Pictured: Rose Theatre paint at Mylands
Different shades of blue appeared three times in the list, with a deep and inky navy proving most popular. “Remember that muted blues complement a greater range of colours and create a more soothing mood. To create drama in the space, go for a deeper, rich blue. For a fresh and energetic space, try bright blue hues,” says Kelly.
Pictured: Plimsoll paint at Paint & Paper Library
Green-toned blues offer a bit more warmth than mid or light blues, an effect that can be further pronounced with the use of burnt orange or shades of reds. Teal is a particularly good choice if you tend to decorate with antiques as it sits so well with traditional woods such as mahogany or walnut.
Pictured: Tidworth Chair at Darlings of Chelsea
“The popularity of blue interiors is likely linked to people wanting to bring more hints of the natural world into their homes,” says Ben. “Blue is a calming and tranquil colour, perfect for deep thought and introspection. Since a lot of us now work from home more often, this makes it a great colour scheme for concentration.”
Pictured: Lulworth Blue paint at Farrow & Ball
Despite being one of the boldest of design decisions, black living rooms proved more popular than classic white or cream in 2022. Decorating with black takes a bit more consideration than other colours, and we would always be inclined to use a matt off-black – one that leans towards graphite grey, or mixed with a softening blue.

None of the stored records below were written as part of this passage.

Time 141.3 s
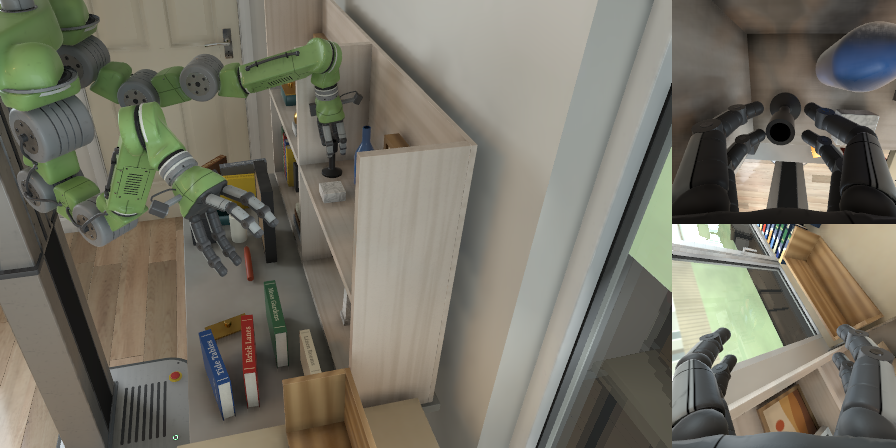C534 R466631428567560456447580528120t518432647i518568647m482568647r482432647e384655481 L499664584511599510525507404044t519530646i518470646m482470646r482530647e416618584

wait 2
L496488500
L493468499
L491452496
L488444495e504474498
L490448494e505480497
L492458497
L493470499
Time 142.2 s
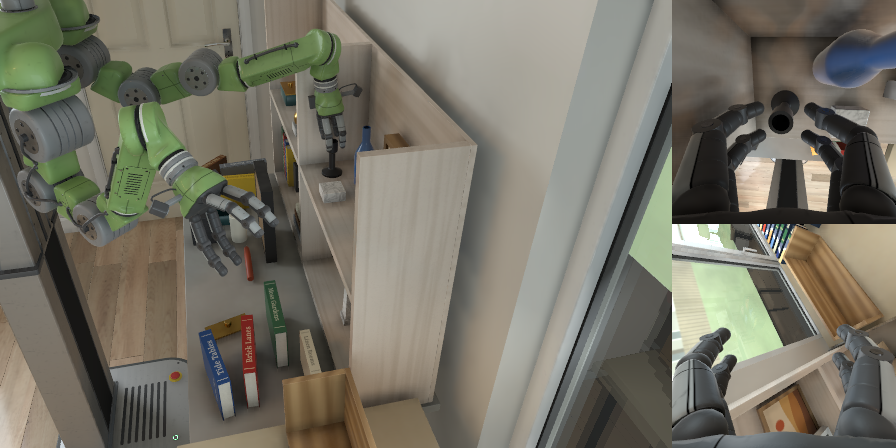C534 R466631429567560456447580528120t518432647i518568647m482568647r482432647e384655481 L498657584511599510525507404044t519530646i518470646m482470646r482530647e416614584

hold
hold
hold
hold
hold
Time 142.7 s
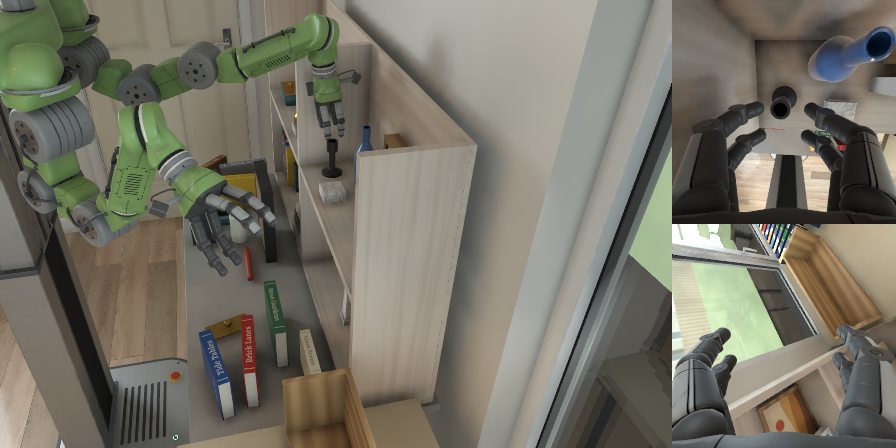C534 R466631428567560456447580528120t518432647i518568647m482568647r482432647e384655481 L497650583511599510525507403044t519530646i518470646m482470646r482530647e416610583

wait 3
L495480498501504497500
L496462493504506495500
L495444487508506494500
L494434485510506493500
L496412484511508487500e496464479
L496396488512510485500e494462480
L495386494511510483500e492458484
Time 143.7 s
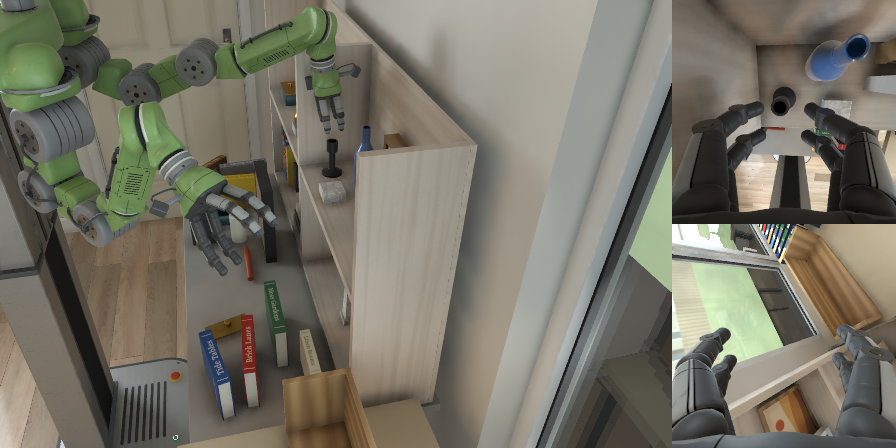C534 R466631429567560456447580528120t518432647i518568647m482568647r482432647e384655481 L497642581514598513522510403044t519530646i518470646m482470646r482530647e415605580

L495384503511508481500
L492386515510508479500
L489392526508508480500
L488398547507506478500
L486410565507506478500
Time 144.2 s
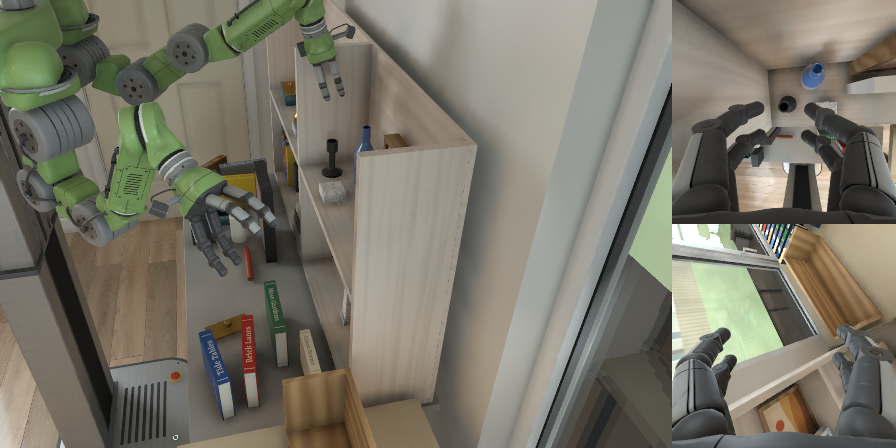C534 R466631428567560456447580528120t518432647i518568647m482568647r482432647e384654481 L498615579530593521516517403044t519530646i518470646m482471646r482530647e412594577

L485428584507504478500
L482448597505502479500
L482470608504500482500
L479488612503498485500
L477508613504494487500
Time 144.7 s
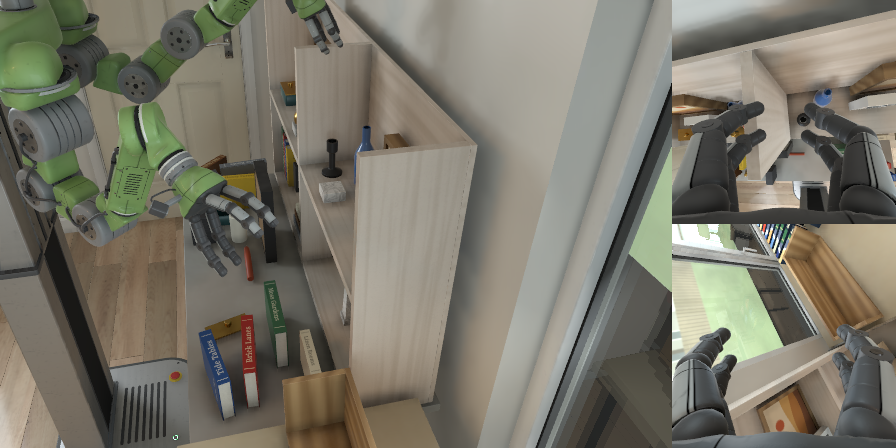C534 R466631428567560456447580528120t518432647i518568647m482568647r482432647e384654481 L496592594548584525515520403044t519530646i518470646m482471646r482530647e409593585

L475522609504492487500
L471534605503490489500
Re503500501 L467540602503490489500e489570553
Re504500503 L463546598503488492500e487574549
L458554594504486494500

Pictured: Black Blue paint at Farrow & Ball
A much maligned colour for parents and pet owners, but one that is hard to beat in a country living room. White can look stark or overly pristine, so mitigate this by introducing warming elements such as plain and painted wood, and a sumptuous off-white carpet.
A surprising eith place, pinks require a keen design eye to avoid a sickly sweet outcome. Chalky and deep berry shades of pink work best on walls – primary pink can look overwhelming – and add sophisticated touches like a tweed or textured wool sofa, and a patterned rug.
Pictured: Pink Moiré paint at Benjamin Moore
Classic cream came in ninth place, perhaps indicative of a move away from neutrals. Cream certainly doesn’t have to be plain however if you just consider it a base from which to build a more colourful palette – cream goes with just about anything, so there’s no need to exercise caution.